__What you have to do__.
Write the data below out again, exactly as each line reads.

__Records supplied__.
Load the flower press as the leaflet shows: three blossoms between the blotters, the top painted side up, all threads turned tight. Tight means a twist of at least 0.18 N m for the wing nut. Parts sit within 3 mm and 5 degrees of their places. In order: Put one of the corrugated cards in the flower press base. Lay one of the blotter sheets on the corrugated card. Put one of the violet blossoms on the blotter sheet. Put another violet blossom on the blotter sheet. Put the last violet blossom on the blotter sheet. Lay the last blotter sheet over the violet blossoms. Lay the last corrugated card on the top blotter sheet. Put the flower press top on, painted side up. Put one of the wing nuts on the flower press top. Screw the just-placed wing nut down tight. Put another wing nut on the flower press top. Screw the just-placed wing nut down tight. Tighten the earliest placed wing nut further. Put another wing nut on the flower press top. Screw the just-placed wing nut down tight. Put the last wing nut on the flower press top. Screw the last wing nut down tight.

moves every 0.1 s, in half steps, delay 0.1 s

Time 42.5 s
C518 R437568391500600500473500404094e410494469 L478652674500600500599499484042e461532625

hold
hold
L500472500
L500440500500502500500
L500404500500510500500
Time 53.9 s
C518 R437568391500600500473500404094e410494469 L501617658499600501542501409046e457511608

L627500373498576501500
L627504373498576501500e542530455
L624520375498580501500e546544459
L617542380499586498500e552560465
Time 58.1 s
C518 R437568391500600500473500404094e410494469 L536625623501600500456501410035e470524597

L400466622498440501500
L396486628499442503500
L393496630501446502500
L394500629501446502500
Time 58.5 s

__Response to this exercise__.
Load the flower press as the leaflet shows: three blossoms between the blotters, the top painted side up, all threads turned tight. Tight means a twist of at least 0.18 N m for the wing nut. Parts sit within 3 mm and 5 degrees of their places. In order: Put one of the corrugated cards in the flower press base. Lay one of the blotter sheets on the corrugated card. Put one of the violet blossoms on the blotter sheet. Put another violet blossom on the blotter sheet. Put the last violet blossom on the blotter sheet. Lay the last blotter sheet over the violet blossoms. Lay the last corrugated card on the top blotter sheet. Put the flower press top on, painted side up. Put one of the wing nuts on the flower press top. Screw the just-placed wing nut down tight. Put another wing nut on the flower press top. Screw the just-placed wing nut down tight. Tighten the earliest placed wing nut further. Put another wing nut on the flower press top. Screw the just-placed wing nut down tight. Put the last wing nut on the flower press top. Screw the last wing nut down tight.

moves every 0.1 s, in half steps, delay 0.1 s

Time 42.5 s
C518 R437568391500600500473500404094e410494469 L478652674500600500599499484042e461532625

hold
hold
L500472500
L500440500500502500500
L500404500500510500500
Time 53.9 s
C518 R437568391500600500473500404094e410494469 L501617658499600501542501409046e457511608

L627500373498576501500
L627504373498576501500e542530455
L624520375498580501500e546544459
L617542380499586498500e552560465
Time 58.1 s
C518 R437568391500600500473500404094e410494469 L536625623501600500456501410035e470524597

L400466622498440501500
L396486628499442503500
L393496630501446502500
L394500629501446502500
Time 58.5 s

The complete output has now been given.